Yes creativity – the big idea – is what is required to make your advertising and your brand stand out. However, creativity has a new playing field today. It’s the virtual world – the Internet. It has changed the world of marketing & advertising forever. Viral marketing seems to be the latest and sometimes the cheapest and most effective way to beat competition and create a buzz about your product.

The Blair Witch Project was a low budget movie made by a couple of American students. It became a big success thanks to the intelligent use of the internet which was used to promote the film months before its release. The movie was promoted with a viral as the story of three young filmmakers who get lost in the woods and disappear, while filming a documentary about the eponymous local legend. Neither the students nor their bodies were found. However the camera was left switched on and had recorded the mysterious witch. The recording was recovered several feet under a building foundation that was laid at least a century earlier. This unique style of promoting caught everyone’s fancy. The news about Blair witch sent the internet into a frenzy. Everyone was aching to see the accidental recording. People believed it to be true. The result: a profit of around $300 million for a film that cost less than $3 million to produce.

Dove soap came out with a viral-ad named ‘Evolution’. It showed how a simple face through make-up, special effects and proper lightening could be transformed into that of a supermodel. It went on to show how Dove stood for real women and real beauty. The film became a craze and was viewed more than 1.7 million times on YouTube, not to mention the immense coverage it got on myriad talk shows, newspapers and magazines. Time and again companies have been using viral marketing to create a buzz around their products. Through ‘hot linking’ a viral message at the bottom of every e-mail saying ‘sign up for your free Hotmail account’, Hotmail grew its subscriber base to over 12 million subscribers in 18 months – the fastest by a company in history!

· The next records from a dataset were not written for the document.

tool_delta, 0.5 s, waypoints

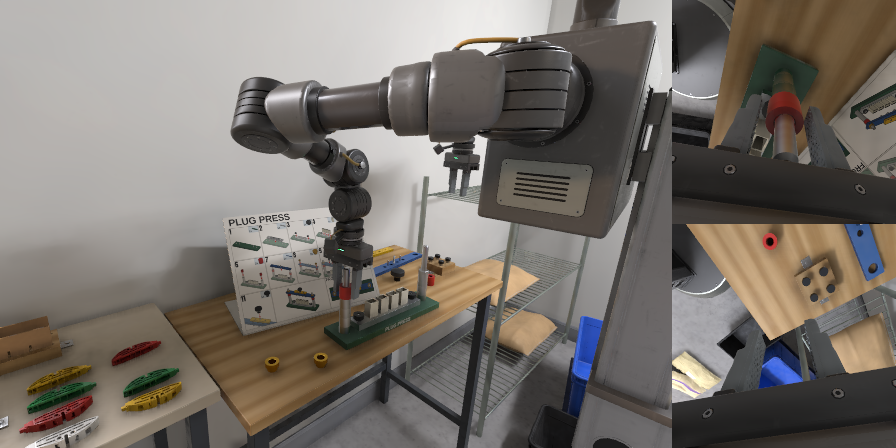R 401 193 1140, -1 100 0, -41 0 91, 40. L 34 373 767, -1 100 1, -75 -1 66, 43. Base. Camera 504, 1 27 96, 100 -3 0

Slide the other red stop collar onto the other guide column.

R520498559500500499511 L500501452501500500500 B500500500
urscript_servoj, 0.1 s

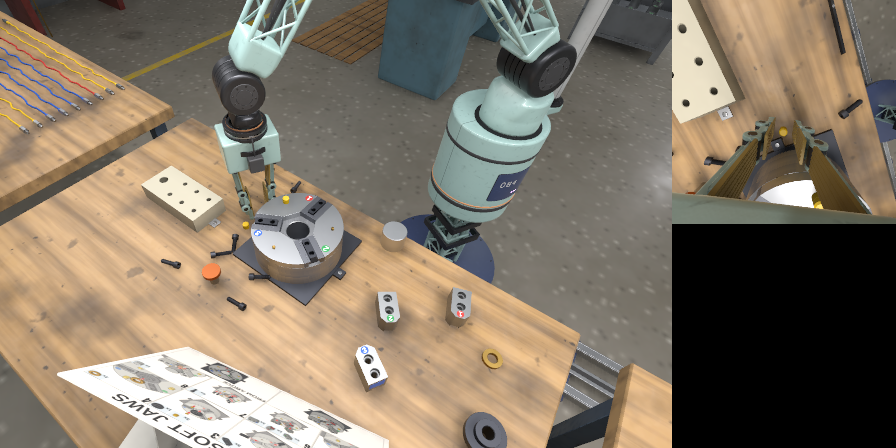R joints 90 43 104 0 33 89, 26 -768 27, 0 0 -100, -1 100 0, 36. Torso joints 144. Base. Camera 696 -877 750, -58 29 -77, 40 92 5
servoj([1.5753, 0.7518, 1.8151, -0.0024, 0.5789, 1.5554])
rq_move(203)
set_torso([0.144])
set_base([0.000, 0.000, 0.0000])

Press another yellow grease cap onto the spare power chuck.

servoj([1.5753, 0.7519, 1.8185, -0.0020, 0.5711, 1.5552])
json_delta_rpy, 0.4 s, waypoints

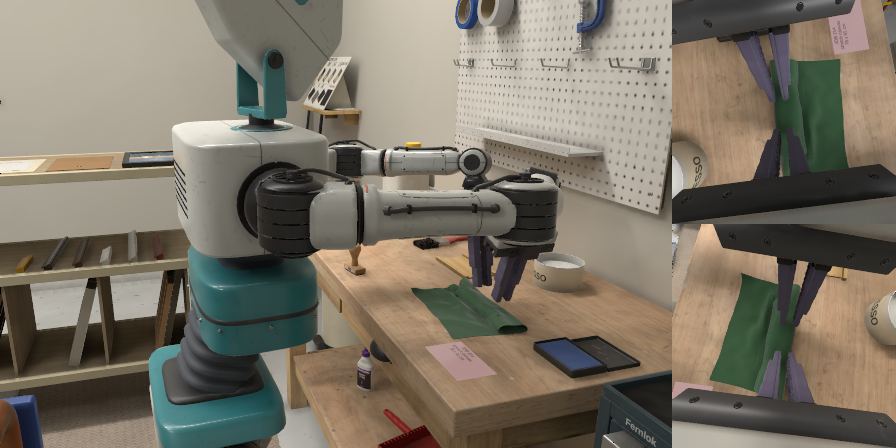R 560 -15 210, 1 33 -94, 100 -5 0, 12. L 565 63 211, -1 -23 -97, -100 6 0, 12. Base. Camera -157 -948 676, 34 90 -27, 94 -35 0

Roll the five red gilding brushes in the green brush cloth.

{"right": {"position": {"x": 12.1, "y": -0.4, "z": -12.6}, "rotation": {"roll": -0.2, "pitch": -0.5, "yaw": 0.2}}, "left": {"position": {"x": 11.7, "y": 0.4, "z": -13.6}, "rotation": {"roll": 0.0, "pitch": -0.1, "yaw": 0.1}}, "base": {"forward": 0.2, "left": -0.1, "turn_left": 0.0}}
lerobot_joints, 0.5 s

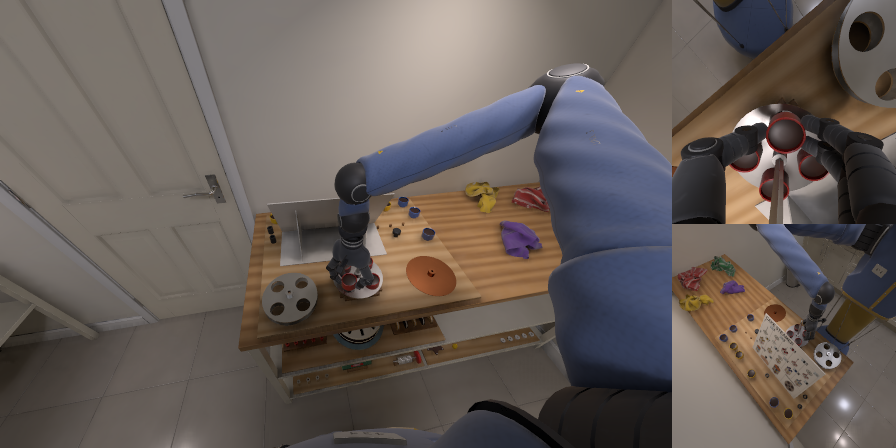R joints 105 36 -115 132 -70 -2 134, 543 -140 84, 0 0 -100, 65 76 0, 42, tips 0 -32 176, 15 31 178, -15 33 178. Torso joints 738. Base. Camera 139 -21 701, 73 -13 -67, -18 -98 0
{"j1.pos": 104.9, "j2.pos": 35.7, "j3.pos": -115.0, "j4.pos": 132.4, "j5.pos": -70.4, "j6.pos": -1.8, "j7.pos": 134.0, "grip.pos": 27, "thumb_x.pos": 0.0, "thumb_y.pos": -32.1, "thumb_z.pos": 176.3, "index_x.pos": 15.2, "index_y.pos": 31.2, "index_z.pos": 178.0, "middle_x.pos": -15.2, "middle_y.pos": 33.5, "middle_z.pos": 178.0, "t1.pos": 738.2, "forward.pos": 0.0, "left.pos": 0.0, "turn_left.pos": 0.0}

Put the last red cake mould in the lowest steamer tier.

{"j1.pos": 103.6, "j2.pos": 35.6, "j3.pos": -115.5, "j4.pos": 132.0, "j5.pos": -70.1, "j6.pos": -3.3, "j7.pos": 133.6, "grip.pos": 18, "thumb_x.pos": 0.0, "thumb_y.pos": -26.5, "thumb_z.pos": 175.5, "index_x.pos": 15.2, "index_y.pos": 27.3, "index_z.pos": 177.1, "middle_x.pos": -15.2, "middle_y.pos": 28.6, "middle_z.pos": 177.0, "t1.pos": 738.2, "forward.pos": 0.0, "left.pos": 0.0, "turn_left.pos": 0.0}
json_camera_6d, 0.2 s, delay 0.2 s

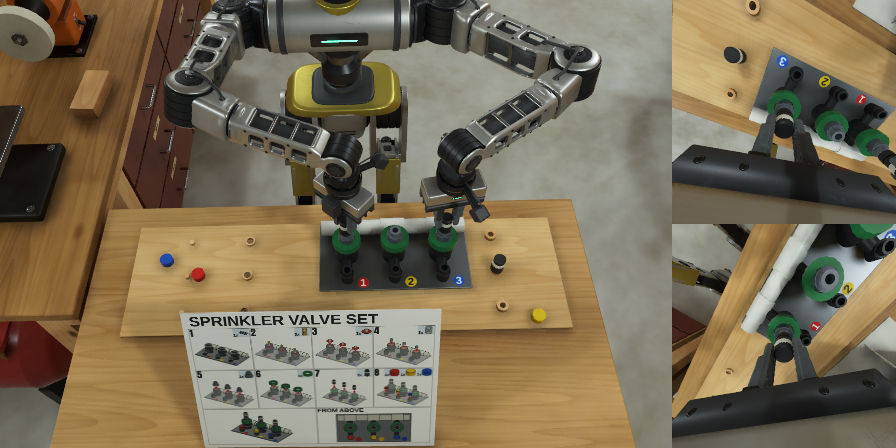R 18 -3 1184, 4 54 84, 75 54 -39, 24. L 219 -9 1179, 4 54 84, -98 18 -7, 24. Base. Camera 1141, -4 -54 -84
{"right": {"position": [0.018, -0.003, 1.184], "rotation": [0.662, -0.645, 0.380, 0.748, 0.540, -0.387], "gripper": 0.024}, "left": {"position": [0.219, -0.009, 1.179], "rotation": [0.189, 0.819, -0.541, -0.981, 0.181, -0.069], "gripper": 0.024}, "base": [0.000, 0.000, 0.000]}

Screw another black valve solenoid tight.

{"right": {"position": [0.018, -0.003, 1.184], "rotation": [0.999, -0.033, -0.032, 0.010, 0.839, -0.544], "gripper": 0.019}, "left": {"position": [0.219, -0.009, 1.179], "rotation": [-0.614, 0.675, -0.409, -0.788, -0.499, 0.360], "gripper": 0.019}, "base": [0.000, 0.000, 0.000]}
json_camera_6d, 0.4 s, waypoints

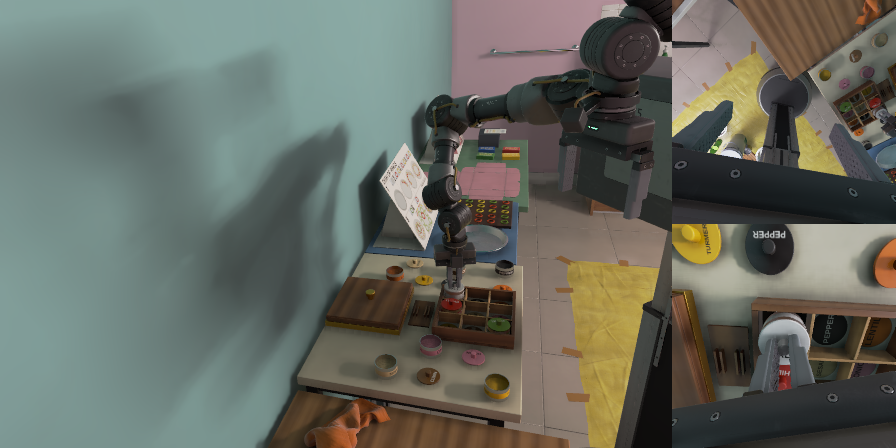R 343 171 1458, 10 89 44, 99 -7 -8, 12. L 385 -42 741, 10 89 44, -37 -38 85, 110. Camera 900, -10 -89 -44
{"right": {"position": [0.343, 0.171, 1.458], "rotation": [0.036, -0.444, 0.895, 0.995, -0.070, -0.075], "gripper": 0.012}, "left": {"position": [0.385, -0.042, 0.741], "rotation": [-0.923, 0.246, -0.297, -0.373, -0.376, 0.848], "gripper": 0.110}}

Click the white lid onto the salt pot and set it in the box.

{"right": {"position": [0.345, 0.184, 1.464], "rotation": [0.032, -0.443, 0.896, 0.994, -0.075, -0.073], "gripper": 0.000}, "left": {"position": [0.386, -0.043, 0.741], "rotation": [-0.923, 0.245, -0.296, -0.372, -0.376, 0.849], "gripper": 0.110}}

Word-of-mouth seems to be the new media to advertise. Not surprising that we find a lot of companies actively involved in social-networking sites like Facebook and Orkut, attracting young consumers by befriending them. Capital Times, the daily newspaper of Madison, has become paperless, in that it’s available only on the web. Many more are going to go the same way. Circulation is falling, ad revenues are nose-diving, classified ads – once a profit centre – have lost out to web sites like Craigslist. The future is virtual.

Finally, an advertisement’s main jobs is not to be creative and interesting. Its final aim is to sell the product. It is ‘salesmanship-in-print’. As Ogilvy said “When I write an advertisement, I don’t want you to tell me that you find it creative. I want you to find it so interesting that you buy the product.” If that’s the goal in mind then advertising is a powerful tool to build a brand, help it beat competition and win market share. No company can be a leader without a strong commitment to advertising. As S.H. Britt said, “Doing business without advertising is like winking at a girl in the dark. You know what you are doing. But nobody else does.” So, get those creative juices flowing and dish out some great ads. Its time to stop winking in the dark.